My mum left when I was 5 after a very difficult external situation. My dad got full custody until she returned when I was 8.

I never truly believed she had to leave. In fact she did the same to my half-brother 15 years earlier when he was also 5 yo Hmm

StaplesCorner · 29/05/2018 23:50

Alijane I bet you have done him proud Flowers

Alijane46 · 29/05/2018 23:59

I hope so staplescorner, My childhood sounds very sad when you read it in black and white, it shocked me reading back what I’d written above. Loosing my dad was a huge shock and tragic loss, however his love for his children has shaped me enormously and I try to hang onto that.

My kids are my world and I want them to have the stability and emotional freedom/carefree childhood I didn’t have as a child. My DH on the other hand had a normal happy childhood but has no real empathy with people!

ToddlerIs2 · 30/05/2018 00:04

My mum left three of us agreed 5, 9 and 12. We still saw her several times a week, but she wanted to never so she didn't get to take us with her. She remarried and had another child a few years later who we have a decent relationship with but it is different to growing up in the same house as someone.
Re my mum, I can remember seeing friends with their mom and the closeness of their relationship and just feeling that huge loss even though we still saw her and Dad was a good Dad. I always worried I'd be a bad mum and leave them one day because she had but ask her kids have become good parents

Theluggagerules · 30/05/2018 04:56

My mother left when I was 9 and brother 7. Parents organised between them that dad would have custody. We still saw her a lot though and we have a great relationship with both parents to this day

Monty27 · 30/05/2018 05:08

OP are you writing about it?
I think it's lovely when it works for both parents and children. It's not perceived as the norm for a DM to leave but definitely perceived as normal for the DF to leave. I just think that as long as everyone is happy with it can work both ways.
Let's face it, often women are the stronger providers on many levels.

IggyAce · 30/05/2018 06:11

Not quite the same but DH was handed to his grandparents at birth, his mother was 19 and didn't know who his father was. Until he was 7 he didn't even know his grandparents weren't his mum and dad. From 7-11 he lived with his mum and her DH. However step dad developed schizophrenia and he went back to his grandparents.
He did have a relationship with his mum until his early 20's however she stopped speaking to him because he sent his half sister a birthday card instead of taking it round! I encouraged him to offer an olive branch but he refused to have anything to do with her after she failed to attend our wedding.

lisaorris99 · 30/05/2018 06:34

I was 13 and my sister 15 when we came home from school to find a note from our mother to say she’d left my dad. She didn’t go far - moved in with another man in the next town from us.

I too was the only person in my school (it think / it felt like) living with a single dad.

The way she left and her subsequent behaviour and letting us down many times after that has meant I don’t really have a relationship at all with her. I call weekly and see her a few times a year. She lives alone after losing her Partner a few years ago and has no real friends apart from a few ladies in the complex she lives in. She is unwell but could do more than she does - which is just sit in her flat all day.

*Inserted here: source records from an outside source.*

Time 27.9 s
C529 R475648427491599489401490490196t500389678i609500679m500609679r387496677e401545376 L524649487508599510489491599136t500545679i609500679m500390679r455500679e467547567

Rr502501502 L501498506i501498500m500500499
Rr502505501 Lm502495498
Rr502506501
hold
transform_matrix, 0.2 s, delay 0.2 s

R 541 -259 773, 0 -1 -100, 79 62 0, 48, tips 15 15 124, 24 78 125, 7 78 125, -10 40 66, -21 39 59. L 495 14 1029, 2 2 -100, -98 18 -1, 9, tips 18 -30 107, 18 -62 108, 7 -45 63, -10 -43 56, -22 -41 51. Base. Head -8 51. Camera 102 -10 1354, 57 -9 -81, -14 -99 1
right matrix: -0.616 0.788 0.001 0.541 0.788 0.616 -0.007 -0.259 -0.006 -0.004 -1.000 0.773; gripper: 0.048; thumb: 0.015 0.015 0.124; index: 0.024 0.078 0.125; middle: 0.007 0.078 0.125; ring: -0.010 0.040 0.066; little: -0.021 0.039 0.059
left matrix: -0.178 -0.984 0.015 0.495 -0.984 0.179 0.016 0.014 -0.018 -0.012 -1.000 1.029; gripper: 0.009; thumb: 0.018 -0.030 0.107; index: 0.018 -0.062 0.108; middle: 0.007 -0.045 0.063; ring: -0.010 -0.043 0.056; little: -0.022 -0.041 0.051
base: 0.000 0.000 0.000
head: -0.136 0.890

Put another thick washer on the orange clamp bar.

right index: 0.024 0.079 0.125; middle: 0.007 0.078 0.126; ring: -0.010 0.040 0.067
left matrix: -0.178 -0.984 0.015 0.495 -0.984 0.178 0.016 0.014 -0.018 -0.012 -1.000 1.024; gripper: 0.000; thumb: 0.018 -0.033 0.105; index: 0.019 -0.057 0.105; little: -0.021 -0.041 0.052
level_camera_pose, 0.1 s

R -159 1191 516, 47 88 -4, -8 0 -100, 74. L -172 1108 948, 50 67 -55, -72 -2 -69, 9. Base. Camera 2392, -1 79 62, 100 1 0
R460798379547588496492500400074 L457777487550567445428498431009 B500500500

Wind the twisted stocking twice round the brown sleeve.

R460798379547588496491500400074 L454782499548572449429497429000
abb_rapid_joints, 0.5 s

I think she probably has depression and I know she feels very guilty for the way she left us and her behaviour back then. I do what I feel I should as a daughter in terms of contact but don’t find it easy at all.

It affected my relationships when I was younger and definitely created trust issues for me. I now have a wonderful partner and am very happy but it took a while to get here in my life and I think not having a mother impacted on that.

My dad however made up for her absence by being the most amazing parent. So I was so so lucky in that respect.

Poker888 · 30/05/2018 07:31

You lot who were left with supportive fathers were really lucky. Imagine being left with an abusive parent and no one around to help you.